Partenariat santé Burkina Faso et États-Unis pour renforcer la lutte contre les maladies
Un partenariat stratégique de 147 millions de dollars pour renforcer la santé au Burkina Faso
Les États-Unis et le Burkina Faso ont officialisé un mémorandum d’entente d’une durée de cinq ans, marquant une collaboration renforcée dans le domaine de la santé. Cet accord bilatéral, d’un montant global de 147 millions de dollars, a pour objectif principal de soutenir les initiatives locales contre le VIH/sida, le paludisme et d’autres maladies infectieuses. Il vise également à améliorer les capacités nationales en matière de surveillance épidémiologique et de gestion des urgences sanitaires.
Un engagement financier partagé pour des résultats concrets
Le communiqué officiel souligne que ce partenariat repose sur une coopération accrue entre les deux nations, afin d’optimiser la prévention et la maîtrise des maladies transmissibles. Dans cette dynamique, le Burkina Faso s’engage à consacrer 107 millions de dollars de son budget national à la santé, démontrant ainsi une volonté affirmée de renforcer son système sanitaire de l’intérieur.
Une allocation stratégique des fonds pour des impacts durables
Parmi les 147 millions de dollars alloués, environ 12 millions sont dédiés à la sécurité sanitaire mondiale. Ces ressources permettront de :
- Consolider les systèmes de santé communautaires pour une meilleure accessibilité aux soins ;
- Moderniser et digitaliser les processus de collecte et de transmission des données sanitaires ;
- Renforcer les capacités des laboratoires afin de détecter rapidement les agents pathogènes émergents.
Ces mesures s’inscrivent dans la continuité des programmes existants dédiés à la lutte contre le paludisme et à la santé maternelle et infantile. Une attention particulière est portée au soutien des agents de santé communautaires, considérés comme des acteurs clés pour un système de santé durable et ancré localement.
Intégration des professionnels de santé dans la fonction publique burkinabè
À l’issue du mémorandum, les agents de santé et techniciens de laboratoire formés grâce au financement américain seront intégrés à la fonction publique sanitaire du Burkina Faso. Cette transition vise à construire un système de santé national résilient, capable de protéger les populations des deux pays contre les menaces sanitaires transfrontalières.
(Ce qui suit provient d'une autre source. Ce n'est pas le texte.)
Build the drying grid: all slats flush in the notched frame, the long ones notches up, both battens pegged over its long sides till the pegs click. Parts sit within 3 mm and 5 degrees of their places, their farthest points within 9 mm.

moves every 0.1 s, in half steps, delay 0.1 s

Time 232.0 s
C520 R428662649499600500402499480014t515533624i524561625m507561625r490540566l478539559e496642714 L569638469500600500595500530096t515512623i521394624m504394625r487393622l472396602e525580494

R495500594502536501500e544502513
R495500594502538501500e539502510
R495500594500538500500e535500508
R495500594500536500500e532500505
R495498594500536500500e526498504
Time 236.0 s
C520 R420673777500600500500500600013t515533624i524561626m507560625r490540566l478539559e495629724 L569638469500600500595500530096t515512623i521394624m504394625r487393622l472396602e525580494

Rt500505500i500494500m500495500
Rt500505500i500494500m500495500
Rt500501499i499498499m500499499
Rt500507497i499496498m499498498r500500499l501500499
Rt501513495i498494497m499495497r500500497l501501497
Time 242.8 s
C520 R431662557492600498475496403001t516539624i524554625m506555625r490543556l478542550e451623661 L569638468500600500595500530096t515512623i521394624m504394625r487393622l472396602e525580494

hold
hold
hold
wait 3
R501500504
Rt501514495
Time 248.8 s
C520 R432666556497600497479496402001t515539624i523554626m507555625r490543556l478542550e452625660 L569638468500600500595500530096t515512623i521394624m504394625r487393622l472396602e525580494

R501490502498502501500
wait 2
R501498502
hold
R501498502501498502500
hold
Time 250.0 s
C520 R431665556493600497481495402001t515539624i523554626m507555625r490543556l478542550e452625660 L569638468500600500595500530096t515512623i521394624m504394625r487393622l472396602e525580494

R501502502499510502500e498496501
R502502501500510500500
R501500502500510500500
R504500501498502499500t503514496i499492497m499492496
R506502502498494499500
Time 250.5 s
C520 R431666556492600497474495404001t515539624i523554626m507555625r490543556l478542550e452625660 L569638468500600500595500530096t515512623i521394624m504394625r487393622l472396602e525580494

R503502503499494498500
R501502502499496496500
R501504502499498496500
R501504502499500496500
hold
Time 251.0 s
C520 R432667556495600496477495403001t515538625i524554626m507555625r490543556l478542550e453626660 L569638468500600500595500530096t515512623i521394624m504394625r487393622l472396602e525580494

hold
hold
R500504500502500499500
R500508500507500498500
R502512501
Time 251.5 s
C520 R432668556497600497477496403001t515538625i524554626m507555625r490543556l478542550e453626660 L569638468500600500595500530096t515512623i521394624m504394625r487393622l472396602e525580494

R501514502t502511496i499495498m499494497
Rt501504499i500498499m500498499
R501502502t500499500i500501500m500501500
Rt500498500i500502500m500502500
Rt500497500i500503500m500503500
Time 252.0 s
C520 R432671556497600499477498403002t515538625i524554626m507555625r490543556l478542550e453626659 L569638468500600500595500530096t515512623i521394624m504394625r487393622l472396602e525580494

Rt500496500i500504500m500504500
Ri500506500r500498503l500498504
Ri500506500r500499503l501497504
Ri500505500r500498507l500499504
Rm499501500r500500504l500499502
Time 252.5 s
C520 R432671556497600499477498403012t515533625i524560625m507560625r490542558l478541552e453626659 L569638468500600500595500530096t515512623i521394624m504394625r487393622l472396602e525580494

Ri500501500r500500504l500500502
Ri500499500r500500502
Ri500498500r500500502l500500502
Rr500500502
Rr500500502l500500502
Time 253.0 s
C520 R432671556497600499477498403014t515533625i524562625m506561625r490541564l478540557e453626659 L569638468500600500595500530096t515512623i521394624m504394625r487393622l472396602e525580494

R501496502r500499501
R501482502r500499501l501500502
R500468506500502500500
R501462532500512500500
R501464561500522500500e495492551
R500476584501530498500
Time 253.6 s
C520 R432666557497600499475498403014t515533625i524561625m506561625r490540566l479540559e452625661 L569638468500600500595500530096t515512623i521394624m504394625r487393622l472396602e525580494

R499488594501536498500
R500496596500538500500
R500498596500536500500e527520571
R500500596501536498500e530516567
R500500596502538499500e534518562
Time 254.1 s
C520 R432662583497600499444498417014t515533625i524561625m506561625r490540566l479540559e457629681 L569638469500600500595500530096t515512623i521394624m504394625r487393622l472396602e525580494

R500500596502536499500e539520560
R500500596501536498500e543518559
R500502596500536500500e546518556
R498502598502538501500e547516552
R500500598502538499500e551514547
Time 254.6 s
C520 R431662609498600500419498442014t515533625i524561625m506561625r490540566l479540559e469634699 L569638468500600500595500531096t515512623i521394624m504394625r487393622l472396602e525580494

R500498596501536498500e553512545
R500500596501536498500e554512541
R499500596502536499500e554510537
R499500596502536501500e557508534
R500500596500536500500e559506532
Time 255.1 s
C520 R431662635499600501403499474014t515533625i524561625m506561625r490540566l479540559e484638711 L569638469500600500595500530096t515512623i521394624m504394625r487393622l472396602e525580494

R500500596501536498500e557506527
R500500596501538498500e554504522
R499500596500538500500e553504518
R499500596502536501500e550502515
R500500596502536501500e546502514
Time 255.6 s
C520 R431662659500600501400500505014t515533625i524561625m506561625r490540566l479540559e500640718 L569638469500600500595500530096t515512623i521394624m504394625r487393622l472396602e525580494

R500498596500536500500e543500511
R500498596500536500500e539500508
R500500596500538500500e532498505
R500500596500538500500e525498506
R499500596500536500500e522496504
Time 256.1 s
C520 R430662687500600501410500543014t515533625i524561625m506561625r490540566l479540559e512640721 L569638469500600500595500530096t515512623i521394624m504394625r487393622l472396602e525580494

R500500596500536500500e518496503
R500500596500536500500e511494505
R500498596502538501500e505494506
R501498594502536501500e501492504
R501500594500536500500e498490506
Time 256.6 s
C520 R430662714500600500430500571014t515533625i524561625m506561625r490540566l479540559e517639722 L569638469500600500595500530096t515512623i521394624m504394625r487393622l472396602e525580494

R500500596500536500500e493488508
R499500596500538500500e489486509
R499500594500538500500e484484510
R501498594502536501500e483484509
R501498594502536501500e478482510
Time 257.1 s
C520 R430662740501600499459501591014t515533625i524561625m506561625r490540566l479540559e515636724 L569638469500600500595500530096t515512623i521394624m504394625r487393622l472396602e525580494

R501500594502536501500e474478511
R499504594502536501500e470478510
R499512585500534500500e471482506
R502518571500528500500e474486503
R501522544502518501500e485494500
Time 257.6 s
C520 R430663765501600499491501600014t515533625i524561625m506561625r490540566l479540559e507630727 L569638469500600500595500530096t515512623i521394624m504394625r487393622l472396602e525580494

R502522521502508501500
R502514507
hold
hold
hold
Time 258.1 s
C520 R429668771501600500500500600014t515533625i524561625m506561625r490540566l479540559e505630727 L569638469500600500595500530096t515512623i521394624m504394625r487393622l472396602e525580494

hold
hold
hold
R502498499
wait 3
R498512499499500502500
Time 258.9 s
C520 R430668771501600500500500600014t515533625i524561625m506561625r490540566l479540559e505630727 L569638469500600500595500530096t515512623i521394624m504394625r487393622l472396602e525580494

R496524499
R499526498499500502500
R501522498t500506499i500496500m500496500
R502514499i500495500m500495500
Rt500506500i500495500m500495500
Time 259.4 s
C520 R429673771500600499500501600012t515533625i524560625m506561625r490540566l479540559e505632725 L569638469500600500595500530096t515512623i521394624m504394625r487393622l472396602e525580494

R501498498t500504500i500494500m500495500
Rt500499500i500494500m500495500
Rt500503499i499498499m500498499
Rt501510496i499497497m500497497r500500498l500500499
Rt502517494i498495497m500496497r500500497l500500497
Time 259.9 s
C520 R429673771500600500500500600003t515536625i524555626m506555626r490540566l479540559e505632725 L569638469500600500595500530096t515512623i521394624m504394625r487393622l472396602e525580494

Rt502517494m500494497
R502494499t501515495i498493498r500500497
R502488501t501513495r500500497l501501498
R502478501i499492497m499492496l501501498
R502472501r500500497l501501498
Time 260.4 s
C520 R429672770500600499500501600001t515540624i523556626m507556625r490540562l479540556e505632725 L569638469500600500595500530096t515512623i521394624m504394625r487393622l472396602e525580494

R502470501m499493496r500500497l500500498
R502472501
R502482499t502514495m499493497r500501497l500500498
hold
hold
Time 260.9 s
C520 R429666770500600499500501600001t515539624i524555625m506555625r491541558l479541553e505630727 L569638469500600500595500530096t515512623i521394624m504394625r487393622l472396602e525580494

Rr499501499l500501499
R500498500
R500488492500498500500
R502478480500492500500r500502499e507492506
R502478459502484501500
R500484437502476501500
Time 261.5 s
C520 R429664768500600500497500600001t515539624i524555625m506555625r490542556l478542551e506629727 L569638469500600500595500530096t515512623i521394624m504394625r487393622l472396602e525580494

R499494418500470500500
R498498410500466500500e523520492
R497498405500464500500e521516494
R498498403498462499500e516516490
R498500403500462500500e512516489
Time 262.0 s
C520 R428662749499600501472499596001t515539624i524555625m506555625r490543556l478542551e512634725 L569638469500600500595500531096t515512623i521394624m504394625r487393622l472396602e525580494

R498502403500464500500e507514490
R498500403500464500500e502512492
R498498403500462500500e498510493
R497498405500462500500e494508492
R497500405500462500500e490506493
Des réserves exprimées par certains pays africains
Tous les pays sollicités n’ont pas adhéré à ce dispositif. Le Zimbabwe a refusé une offre de financement de 367 millions de dollars, évoquant des préoccupations liées à la souveraineté nationale et aux mécanismes de contrôle prévus dans l’accord. La Zambie, quant à elle, a émis des réserves sur certaines clauses. Les discussions entre Washington et Lusaka se poursuivront sous réserve d’éventuels ajustements des dispositions contestées.
Une stratégie sanitaire internationale ambitieuse
Cet accord s’inscrit dans le cadre de la stratégie « America First » en matière de santé mondiale. À ce jour, les protocoles signés représentent plus de 18,56 milliards de dollars de nouveaux financements, dont 11,33 milliards de dollars d’aide américaine et 7,23 milliards de dollars de co-investissements des pays partenaires.
Au 25 février, 17 protocoles d’accord avaient été conclus avec des pays tels que le Botswana, le Burundi, le Cameroun, la Côte d’Ivoire, l’Eswatini, l’Éthiopie, le Kenya, le Lesotho, le Liberia, Madagascar, le Malawi, le Mozambique, le Nigeria, l’Ouganda, le Rwanda et la Sierra Leone.